La liberté d'expression vaut pour tout le monde et nous devons nous battre pour qu'elle ne soit pas bafouée. C'est par les mots et les idées que nous devons convaincre quand nous sommes en désaccord. Ne perdons pas de vue que Charb, Wolinski, Cabu et Tignous se revendiquaient de l'esprit de 68, de la culture anarcho-libertaire, voire de la culture communiste. Ce sont nos camarades. Leurs dessins ont illustré nos tracts, nos journaux, nous les avons cotoyés à la fête de l'Humanité.

Mercredi des milliers de gens sont descendus dans la rue pour dire leur peine et pour défendre la liberté d'expression. Puis les manifestations de samedi et dimanche se sont préparées. On nous fait le coup de l'union sacrée face à la barbarie. Pire, le gouvernement est à la manœuvre pour l'organisation de la venue des chefs d'état de partout pour la manifestation parisienne (aux dernières nouvelles ils ne manifesteront pas). Samedi, on a manifesté aussi pour dénoncer l'attentat antisémite de la porte de Vincennes qui a fait 4 morts.

Il y a eu encore plus de monde dans les rassemblements où les tentatives de récupération n'étaient pas les bienvenues. Beaucoup d'expressions anti-racistes, anti-FN, Le Pen etc... A Toulouse 120000 personnes ont participé à la manifestation. Le carré de tête était composé des associations et des journalistes, les politiques ont été relégués derrière. Furieux, ils ont tenté de dévier la manifestation. Ils ont entraîné 2 à 3000 personnes dans leur sillage et provoquer la colère des organisateurs.

A Paris il y aura plusieurs parcours, le FDG a rendez-vous au cirque d'hiver. Ensemble diffusera son tract.

Beaucoup de gens se sont emparés du slogan "Je suis Charlie". Chacun y met le sens qui est le sien et il n'y a pas d'uniformisation de ce sens. Cela veut dire aussi que dans ce contexte de mobilisation nous avons tout intérêt à être dans ce mouvement pour que ce sens ne soit pas dévoyé. Et pour cela il faut appeler au débat le plus large possible.

Quel est ce monde dans lequel nous vivons? Comment est-il possible que des hommes se sentent missionnés pour abattre froidement 12 personnes sur un lieu de travail symbole de la démocratie qu'est un journal?

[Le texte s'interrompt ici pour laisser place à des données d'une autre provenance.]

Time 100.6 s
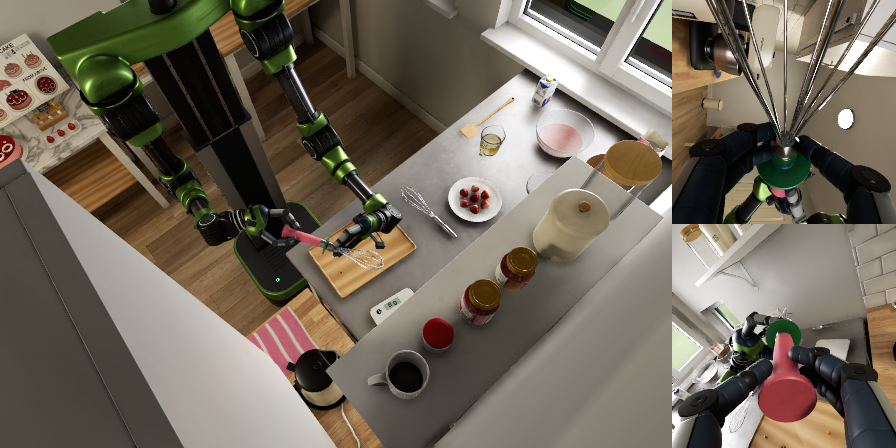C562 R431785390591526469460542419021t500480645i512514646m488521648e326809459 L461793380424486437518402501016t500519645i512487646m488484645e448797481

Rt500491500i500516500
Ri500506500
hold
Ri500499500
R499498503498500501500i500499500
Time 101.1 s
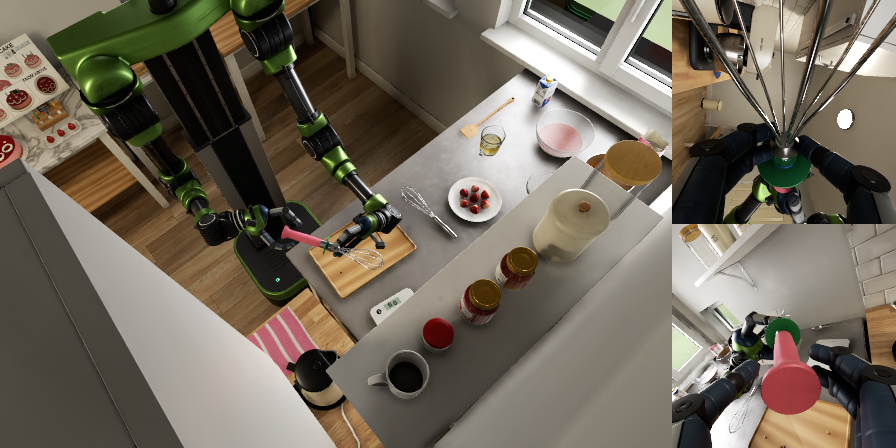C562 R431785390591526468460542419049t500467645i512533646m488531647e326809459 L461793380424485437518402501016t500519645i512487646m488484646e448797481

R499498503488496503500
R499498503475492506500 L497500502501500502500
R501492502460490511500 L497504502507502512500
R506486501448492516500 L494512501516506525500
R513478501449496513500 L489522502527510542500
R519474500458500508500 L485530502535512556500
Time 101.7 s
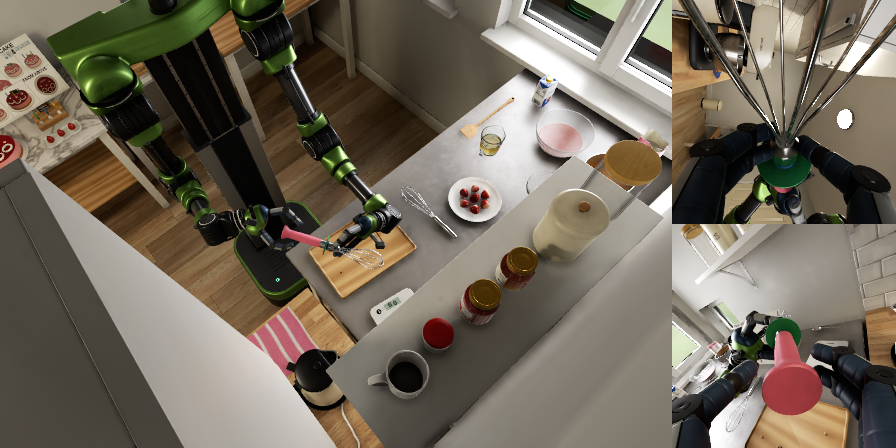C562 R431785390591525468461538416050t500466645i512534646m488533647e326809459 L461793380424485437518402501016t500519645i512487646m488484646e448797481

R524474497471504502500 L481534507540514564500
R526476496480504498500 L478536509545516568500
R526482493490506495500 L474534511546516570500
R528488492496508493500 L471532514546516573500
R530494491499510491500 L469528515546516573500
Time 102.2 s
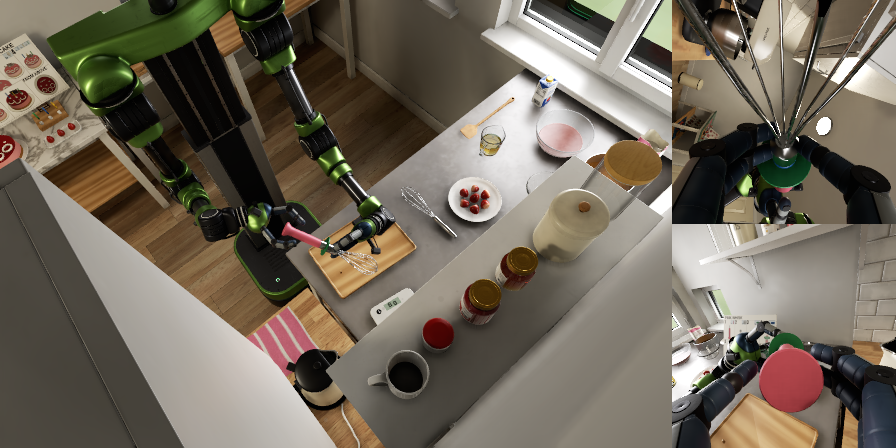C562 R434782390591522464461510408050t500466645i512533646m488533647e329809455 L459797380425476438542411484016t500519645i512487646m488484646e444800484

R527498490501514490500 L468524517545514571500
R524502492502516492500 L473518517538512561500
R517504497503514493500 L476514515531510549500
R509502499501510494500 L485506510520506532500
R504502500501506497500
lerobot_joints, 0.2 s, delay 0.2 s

Les interventions en Irak, en Afghanistan, en Lybie, au Mali créent du chaos, engendrent les organisations terroristes, contribuent à créer des réseaux qui s'infiltent partout. Mener la guerre à un pays, humilier des peuples, ne peut que nourrir la violence et le sentiment de vengeance. Ne pas reconnaître l'état palestinien, accepter qu'Israël maintienne son occupation dans des conditions de plus en plus dramatiques pour le peuple palestinien est aussi un facteur d'instabilité dans le monde.

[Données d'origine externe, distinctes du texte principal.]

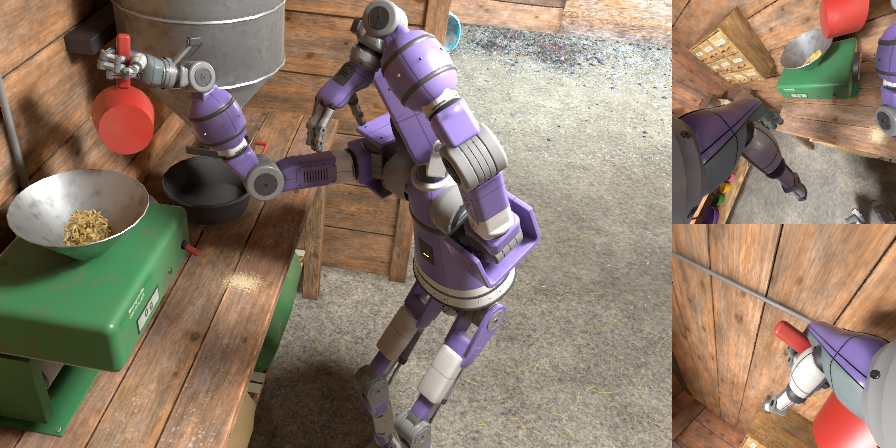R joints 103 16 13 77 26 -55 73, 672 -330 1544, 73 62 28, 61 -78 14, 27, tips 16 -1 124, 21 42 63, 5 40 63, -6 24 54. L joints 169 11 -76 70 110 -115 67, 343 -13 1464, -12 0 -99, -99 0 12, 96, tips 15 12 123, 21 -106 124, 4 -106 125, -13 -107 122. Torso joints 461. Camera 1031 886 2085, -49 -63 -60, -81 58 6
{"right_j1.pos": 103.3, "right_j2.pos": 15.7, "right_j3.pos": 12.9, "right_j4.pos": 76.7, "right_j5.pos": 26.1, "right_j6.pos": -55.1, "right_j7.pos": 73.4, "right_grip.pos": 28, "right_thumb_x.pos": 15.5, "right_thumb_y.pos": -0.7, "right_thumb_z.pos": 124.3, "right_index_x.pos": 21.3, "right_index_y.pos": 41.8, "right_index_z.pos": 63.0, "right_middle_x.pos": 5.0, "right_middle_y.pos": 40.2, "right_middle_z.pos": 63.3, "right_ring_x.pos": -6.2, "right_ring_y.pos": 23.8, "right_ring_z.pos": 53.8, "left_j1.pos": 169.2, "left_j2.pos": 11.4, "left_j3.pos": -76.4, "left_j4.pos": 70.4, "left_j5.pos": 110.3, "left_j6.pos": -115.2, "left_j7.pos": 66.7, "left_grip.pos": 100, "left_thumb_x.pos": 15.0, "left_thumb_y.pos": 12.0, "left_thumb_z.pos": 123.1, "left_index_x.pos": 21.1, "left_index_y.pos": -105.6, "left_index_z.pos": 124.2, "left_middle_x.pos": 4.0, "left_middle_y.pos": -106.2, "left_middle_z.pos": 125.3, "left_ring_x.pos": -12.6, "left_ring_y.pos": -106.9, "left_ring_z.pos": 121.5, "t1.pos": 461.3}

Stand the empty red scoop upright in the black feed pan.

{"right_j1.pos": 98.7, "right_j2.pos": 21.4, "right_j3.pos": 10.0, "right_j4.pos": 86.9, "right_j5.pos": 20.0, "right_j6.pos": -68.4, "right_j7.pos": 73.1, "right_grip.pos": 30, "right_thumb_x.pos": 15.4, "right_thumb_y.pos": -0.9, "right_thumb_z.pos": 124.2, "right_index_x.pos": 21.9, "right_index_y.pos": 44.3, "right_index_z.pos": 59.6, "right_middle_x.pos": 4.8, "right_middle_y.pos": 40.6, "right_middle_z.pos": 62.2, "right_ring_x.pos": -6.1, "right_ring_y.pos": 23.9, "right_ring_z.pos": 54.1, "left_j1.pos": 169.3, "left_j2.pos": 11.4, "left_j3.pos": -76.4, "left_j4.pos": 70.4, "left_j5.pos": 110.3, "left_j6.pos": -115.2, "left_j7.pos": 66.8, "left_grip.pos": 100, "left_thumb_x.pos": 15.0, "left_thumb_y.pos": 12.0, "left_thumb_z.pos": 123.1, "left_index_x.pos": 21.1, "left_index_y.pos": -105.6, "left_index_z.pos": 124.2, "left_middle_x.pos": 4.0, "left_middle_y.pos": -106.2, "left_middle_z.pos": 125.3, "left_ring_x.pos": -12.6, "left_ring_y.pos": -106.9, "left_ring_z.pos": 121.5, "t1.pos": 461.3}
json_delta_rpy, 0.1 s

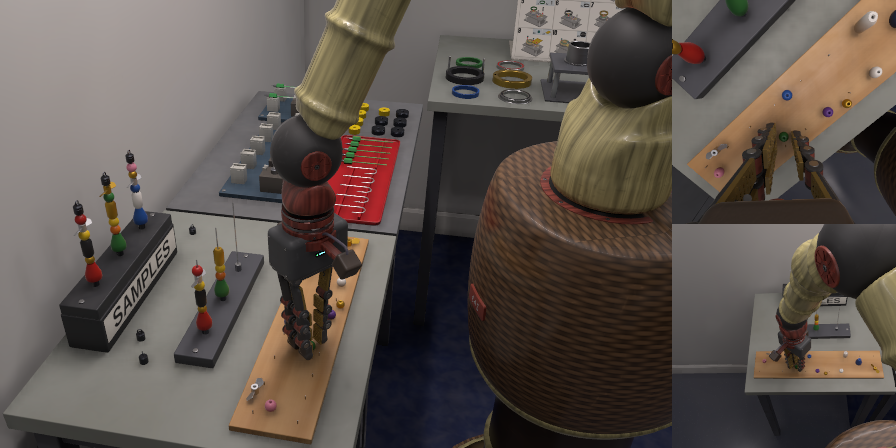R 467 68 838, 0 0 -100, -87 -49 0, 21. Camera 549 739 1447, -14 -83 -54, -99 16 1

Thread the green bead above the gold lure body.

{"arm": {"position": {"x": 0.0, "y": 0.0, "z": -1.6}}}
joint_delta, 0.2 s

En France, comme dans d'autres pays européens, la relégation des quartiers populaires et d'une grande partie de la population est le terreau pour les réseaux terroristes qui y trouvent des jeunes en situation de fragilité, sans avenir et sans capacité à se projeter dans une société qui leur refuse la place à laquelle ils ont droit.

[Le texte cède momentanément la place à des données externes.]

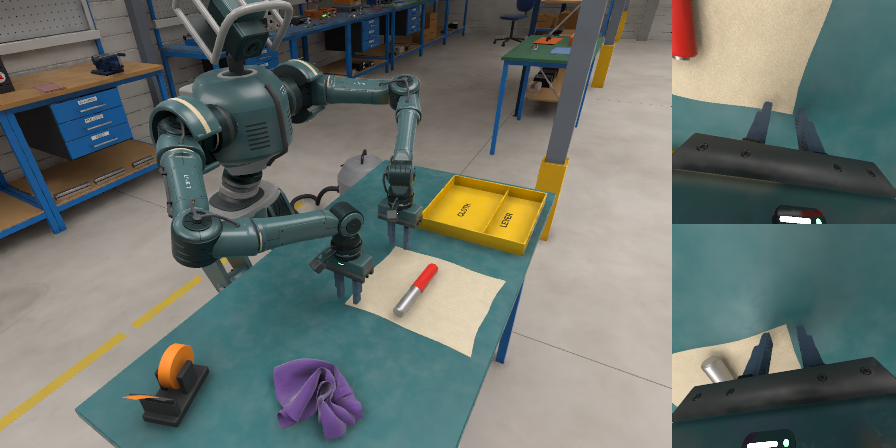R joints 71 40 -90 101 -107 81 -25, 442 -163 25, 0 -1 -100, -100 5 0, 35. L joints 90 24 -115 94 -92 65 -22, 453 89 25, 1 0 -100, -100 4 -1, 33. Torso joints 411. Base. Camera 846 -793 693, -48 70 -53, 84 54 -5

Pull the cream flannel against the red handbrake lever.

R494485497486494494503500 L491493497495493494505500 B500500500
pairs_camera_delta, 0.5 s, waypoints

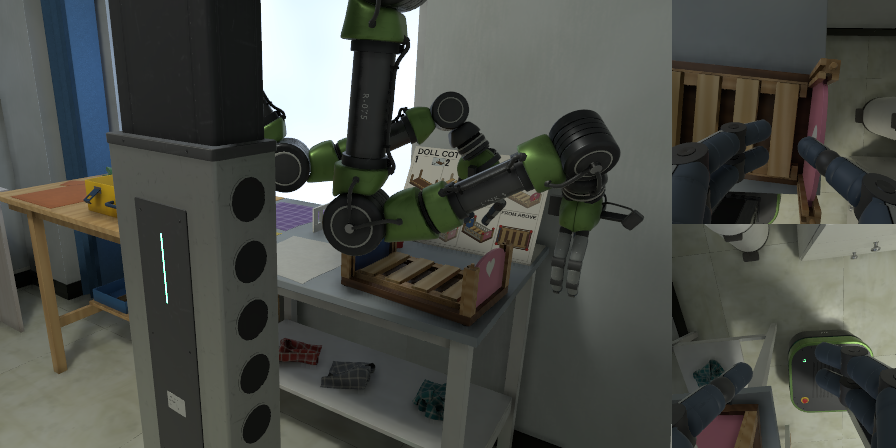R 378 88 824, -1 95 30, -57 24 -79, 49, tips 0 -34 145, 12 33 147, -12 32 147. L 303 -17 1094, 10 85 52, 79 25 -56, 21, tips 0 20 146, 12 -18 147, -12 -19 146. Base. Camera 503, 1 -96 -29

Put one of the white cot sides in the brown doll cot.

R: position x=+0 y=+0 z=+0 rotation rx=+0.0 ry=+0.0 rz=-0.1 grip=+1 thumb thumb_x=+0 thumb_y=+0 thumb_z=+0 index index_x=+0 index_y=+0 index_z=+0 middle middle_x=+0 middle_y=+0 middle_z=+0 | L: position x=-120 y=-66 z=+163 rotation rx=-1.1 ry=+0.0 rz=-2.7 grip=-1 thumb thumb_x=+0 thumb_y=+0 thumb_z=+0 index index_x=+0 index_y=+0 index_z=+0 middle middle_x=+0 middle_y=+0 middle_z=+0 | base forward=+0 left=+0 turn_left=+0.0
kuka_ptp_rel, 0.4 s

Mais il ne sert à rien de mettre un flic derrière chacun d'entre nous, d'ailleurs il y en avait un derrière Charb et il est mort. Il n'y a pas d'autres solutions que la remise en cause de toutes les dominations, et l'émancipation de toutes et tous, loin de tous ces va-t'en-guerre qui ne manqueront pas de dégueuler leur venin.  

Demain, il faut défendre la liberté d'expression sans banderole, et sans drapeaux. C'est une façon un peu particulière de célébrer la liberté d'expression...Mais pas question de laisser le champ libre à tous ceux qui ont contribué de près ou de loin à ce que la haine de l'autre se développe dans le monde et en France.

Demain on manifeste, on s'exprime avec notre parole puisque nous n'aurons pas de banderole, pas de tract, et lundi on continue, on ne les laisse pas nous faire un patriot-act à la française.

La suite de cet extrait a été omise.